The majority found that the plaintiffs "are likely to succeed in their free exercise claims" and imposed a preliminary injunction on the school district preventing it from forcing children to participate in sessions based on the books in question.
The reaction was fast and furious.
"This ruling opens the door for school systems across the country to silence students, erase identities, and strip away the very protections that inclusive education was built to provide," objected the Montgomery County-based MoCo Pride Center.
"The decision has the power to disrupt our classrooms and our school communities by assaulting a bedrock principle of public education: that the diversity of our students and their families should be valued and celebrated," agreed the Montgomery County Education Association.
It's About Conflicting Values, Not Erasure
The complaints all place the decision in the context of the specific groups and ideology represented by the textbooks rather than acknowledging any tension between public institutions that want to teach favored ideas to kids and parents who resist because they hold different values.

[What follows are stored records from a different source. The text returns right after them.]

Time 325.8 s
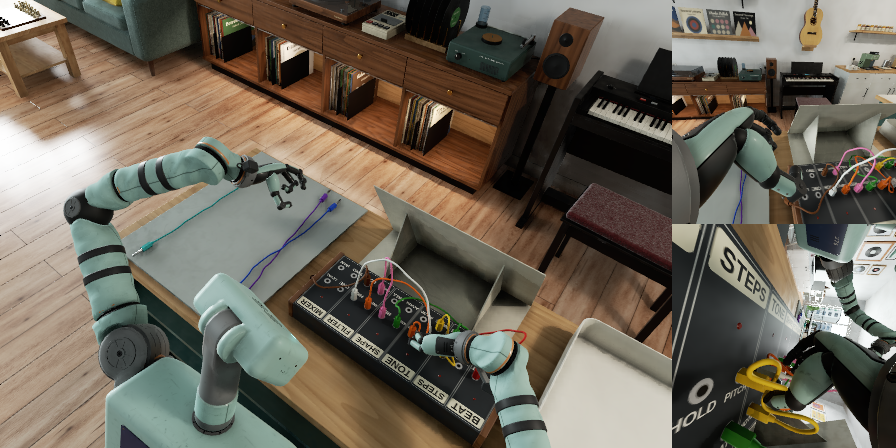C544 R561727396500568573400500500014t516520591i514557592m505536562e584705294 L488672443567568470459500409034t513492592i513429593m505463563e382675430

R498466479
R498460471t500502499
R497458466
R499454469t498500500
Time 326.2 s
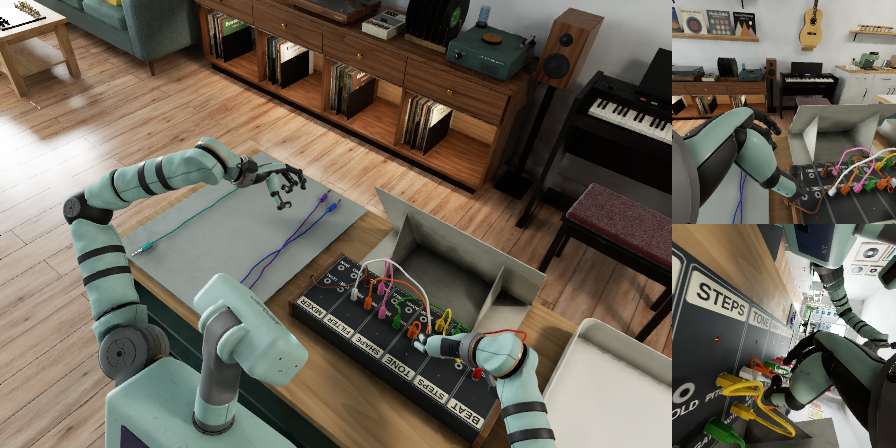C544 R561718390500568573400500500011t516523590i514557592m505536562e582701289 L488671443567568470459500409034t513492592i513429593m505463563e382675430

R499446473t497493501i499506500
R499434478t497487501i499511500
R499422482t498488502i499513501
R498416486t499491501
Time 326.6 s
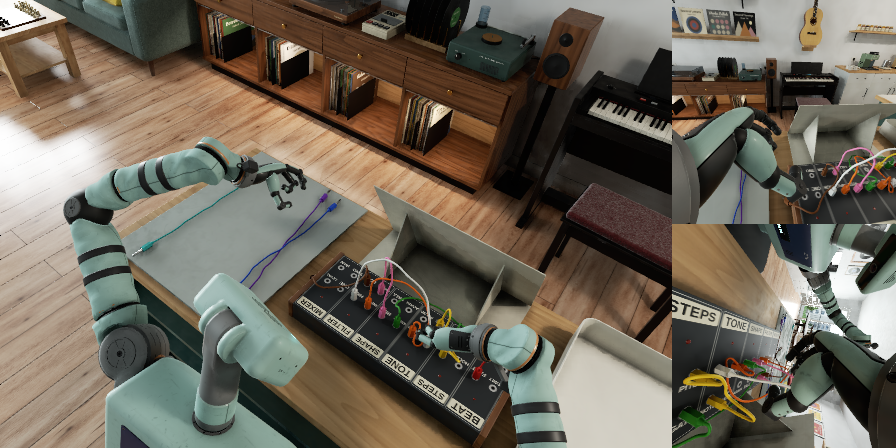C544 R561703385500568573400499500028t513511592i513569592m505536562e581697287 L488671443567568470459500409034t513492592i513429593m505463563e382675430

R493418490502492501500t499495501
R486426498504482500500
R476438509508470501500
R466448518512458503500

Perhaps Rep. Jamie Raskin (D–Md.), who represents Montgomery County, came closest among the naysayers to the truth in his objections:
"Can students opt out of science classes where the theory of evolution is taught if it conflicts with their family religious beliefs in creation-science? Can students opt out of history classes where wars are taught if it conflicts with their family religious beliefs about nonviolence?" Raskin wrote in a statement. "All of them will now be able to flood the courts with claims that particular curricular teachings and books offend their sincere values and their children should not be exposed to the offensive doctrines."
Well, yes. As Alito pointed out, Mahmoud didn't come out of the blue; it's the latest of many cases recognizing that when ideas favored by teachers and administrators in public schools conflict with families' sincerely held beliefs, parents and children have a right to exempt themselves, leave public schooling, or even terminate formal education. The parents' request in Mahmoud to allow their kids to excuse themselves from reading some books is rather modest.
But parents' requested remedies could be wider-ranging. We live in a fractured society in which parents, educators, and school board members increasingly disagree over interpretations of history, whether children should be treated as individuals or as members of ethnic/linguistic/racial/sexual groups, public health policy, discipline, and so much more. The conflicts are heated.
"Reports of unruly school board meetings, protests over curricula, and lawsuits against district policies have been making regular appearances in the media," Lauraine Langreo commented last August for Education Week. "It feels as if every stakeholder—from school leaders to teachers, to parents, to students, to policymakers—is at odds."
Public Schools Turn Learning Into 'a Mere Battlefield for Sects and Parties'
Importantly, the philosopher John Stuart Mill, who believed parents should be required to educate their children, nevertheless rejected government-run schools because they create such conflicts. "That the whole or any large part of the education of the people should be in State hands, I go as far as any one in deprecating," he objected in On Liberty. That's because arguments "about what the State should teach, and how it should teach…convert the subject into a mere battle-field for sects and parties."
And that's what we see in endless arguments and court cases over school officials trying to inculcate students with ideas that are offensive to those students and their parents.
Mahmoud was a win for parents' right to guide their kids' education. But the best outcome is to get government out of the business of running schools. Then families can choose learning environments that suit them without fighting others over what and how the state should teach.